Zur Abwechslung nicht mit den Juden, sondern dem gemeinsamen Feind, dem Schwein, beschäftigt, vertritt die Muslimbruderschaft die Ansicht, dass die Schweinegrippe schlimmer sei als die Wasserstoffbombe. Jordanien schloss Schweinefarmen und machte Hunderten Schweinen den Garaus und plant jetzt die nichtgeschlachteten Tiere in Gegenden fern der Bevölkerung umzusiedeln. Ägypten hat unter Verweis auf die zu vermeidende vermeintliche Ansteckungsgefahr die Notschlachtung von Hunderttausenden Schweinen bereits beschlossen.

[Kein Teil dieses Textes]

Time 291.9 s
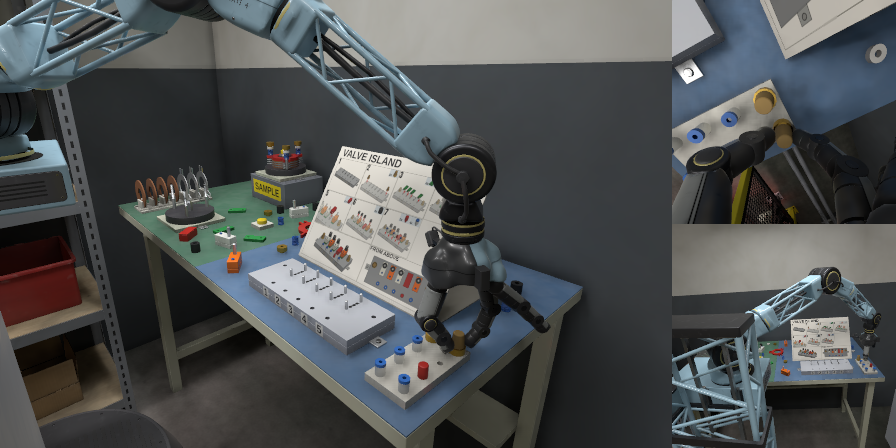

Nachdem viele Moslems sich aber eigentlich keine Sorgen machen, sondern glauben gegen die Schweingrippe immun zu sein, weil sie ja, ebenso wie die Juden, kein Schweinfleisch essen dürfen, kamen die christlichen Kopten in Ägypten, für die die Schweinezucht oft den Lebensunterhalt darstellt, in Generalverdacht. In einem Vorort von Kairo kam es sogar zu einer Straßenschlacht zwischen Schweinezüchtern und der Polizei.

Vertreter des Gesundheitswesens aus Israel, der palästinensischen Autonomiebehörde und Jordanien trafen sich schließlich auf der historischen Allenby-Brücke, um eine gemeinsame Strategie gegen die Schweinerei zu erarbeiten. Ägypten schmollte und erschien nicht, aber davon abgesehen, vereinten sich, Schwein sei Dank, Juden und Moslems im gemeinsamen Geist des Unsinns.